Bien que 8e et dernière, Rénelle Lamote a fait montre à 21 ans de son aplomb, à l’occasion de sa première finale mondiale sur 800 m aux Mondiaux à Pékin. Récit de cette finale de l’intérieur, avec son coach Thierry Choffin.

Les deux étages (le troisième est fermé) du Nid d’Oiseau dégueulent de spectateurs. Le concours de hauteur s’intensifie, et de régulières clameurs s’élèvent des tribunes. L’atmosphère est particulièrement moite. Au deuxième étape, pile en face de la ligne du 600 mètres, Thierry Choffin trépigne. Le coach de Rénelle Lamote se trouve entre le médecin des équipes de France, Jean-Michel Serra, et Philippe Dupont, manager du demi-fond national.

Pour lui aussi, cette finale est une première. « Je suis un peu tendu » sourit-il. Mais ça ne se voit pas. Et son athlète est dans quel état d’esprit ? Il vient de la quitter sur le stade d’échauffement il y a une quinzaine de minutes. « C’est la première qui y est entrée. Elle est un peu inquiète de ne pas maîtriser le truc ». Anxieux de ne pas pouvoir appliquer les consignes. En fait, elle était sereine. La pression, « c’était juste lors des sériesLà, la gestion de mon stress était vraiment parfaite ».
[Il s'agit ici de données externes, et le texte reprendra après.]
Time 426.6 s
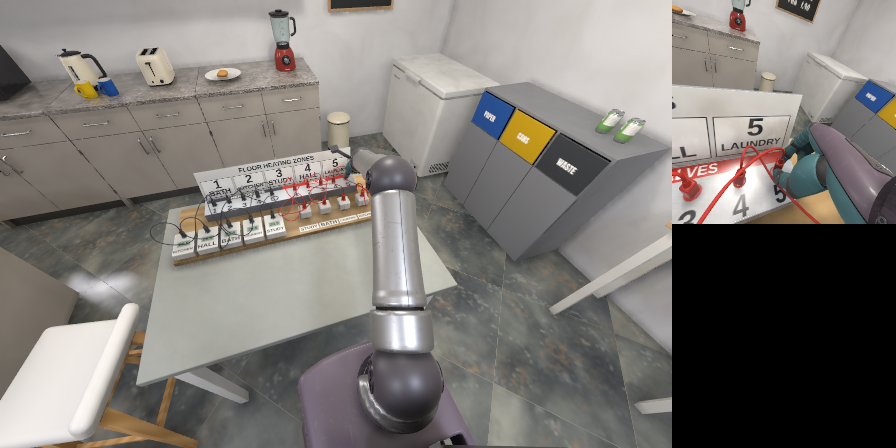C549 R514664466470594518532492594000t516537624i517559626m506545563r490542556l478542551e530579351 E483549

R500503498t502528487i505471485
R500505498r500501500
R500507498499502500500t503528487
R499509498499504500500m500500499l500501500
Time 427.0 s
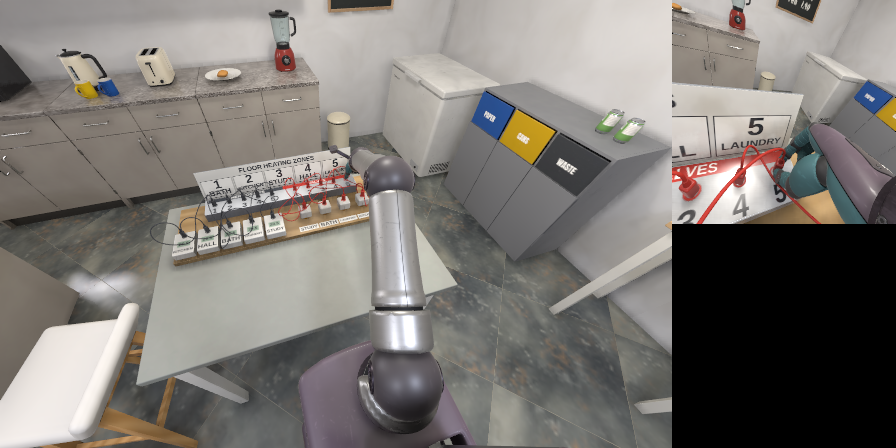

Retour aux consignes. Lesquelles, d’ailleurs ? « Il faut qu’elle soit toujours bien placée ». Un silence. « C’est une sacrée tactique » se marre t-il, avant de développer. « Il ne faut pas qu’elle mène, mais qu’elle soit dans les bonnes places : 3-4e au 400 m ; 2-3e aux 500 m ». Il faut qu’elle soit actrice. « Tu ne peux pas dire : “c’est une finale, c’est top“. Il faut la jouer. Il n’y en aura peut-être pas cinquante ».

Lui vient alors une anecdote. « En 2012, elle avait fait ses premiers France Elite alors qu’elle était junior. Elle avait attaqué aux 400 m les (Linda) Marguet, (Elodie) Guégan etc…Elle avait craqué et avait terminé 7e en 2’07’’ (8e en 2’08’’08 en fait, ndlr). Je lui avais dit : “Ce n’est pas grave, tu as essayé“. Là, c’est un peu pareil ».

Thierry Choffin (Photo Capture d'écran Arnaud Choisy - FFA)

Thierry Choffin (Photo Capture d’écran Arnaud Choisy – FFA)

Moins de cinq minutes. L’ancien sprinteur (lire ici) savoure. « Oui, c’est top d’être là. Ça va vite…On a rempli tous les objectifs que l’on s’était fixés en début d’année ». Rénelle Lamote est la première à sortir des entrailles du Nid d’Oiseau. Présentation des athlètes. Au couloir 2, la Française est la première à apparaître sur les écrans géants. Thierry Choffin immortalise l’instant.

Les visages défilent. Melissa Bishop apparaît. « Elle sort d’où ? » questionne t-il. La Canadienne a retranché deux secondes à son record perso en demies (1’57’’52 contre 1’59’’52), presque comme la Marocaine Rababe Arafi (1’58’’55 contre 2’00’’37). Lamote elle-même a gagné cinq dixièmes (1’58’’86 contre 1’59’’39).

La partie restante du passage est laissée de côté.